AWS CodeCommit Flashcards
AWS CodeCommit
AWS CodeCommit is a fully managed source control service that hosts secure Git-based repositories.
Git is an Open Source distributed source control system:
- Centralized repository for all of your code, binaries, images, and libraries.
- Tracks and manages code changes.
- Maintains version history.
- Manages updates from multiple sources.
- Enables collaboration.
CodeCommit repositories are private ? T/F
CodeCommit repositories are private.
CodeCommit is one of the AWS continuous integration tools ? T/F
CodeCommit is one of the AWS continuous integration tools
CodeCommit Encryption Principles
You can transfer your files to and from AWS CodeCommit using HTTPS or SSH.

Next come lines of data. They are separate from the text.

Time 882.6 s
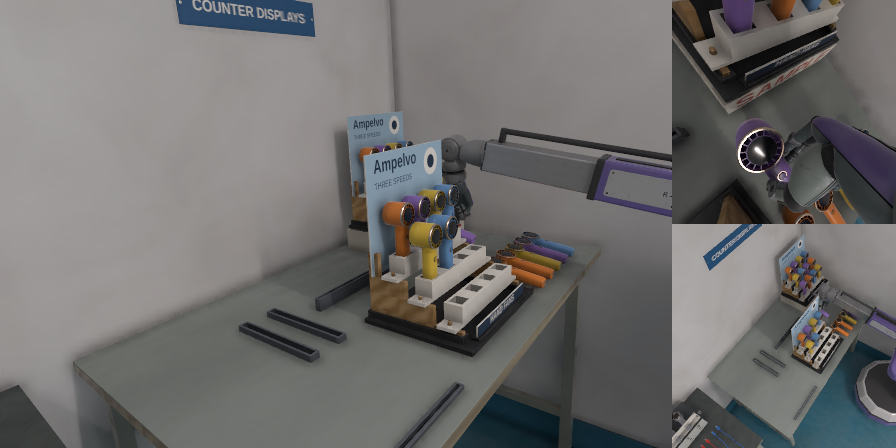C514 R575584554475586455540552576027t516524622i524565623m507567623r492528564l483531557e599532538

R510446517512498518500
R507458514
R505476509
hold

Repositories are automatically encrypted at rest through AWS Key Management Service (AWS KMS) using customer-specific keys.
Authentication and Access Control
AWS CodeCommit uses AWS Identity and Access Management to control and monitor who can access data as well as how, when, and where they can access it.
IAM supports CodeCommit with three types of credentials:
- Git credentials, an IAM -generated user name and password pair you can use to communicate with CodeCommit repositories over HTTPS.
- SSH keys, a locally generated public-private key pair that you can associate with your IAM user to communicate with CodeCommit repositories over SSH.
- AWS access keys, which you can use with the credential helper included with the AWS CLI to communicate with CodeCommit repositories over HTTPS.
Notifications - Use cases for notifications SNS / AWS Lambda
Deletion of branches.
Trigger for pushes that happen in the master branch.
Notify external build system.
Trigger AWS Lambda function to perform codebase analysis.
Notifications - Use cases for CloudWatch Event Rules:
Trigger for pull request updates (created / updated / deleted / commented).
Commit comment events.
CloudWatch Event Rules go into an SNS Topic.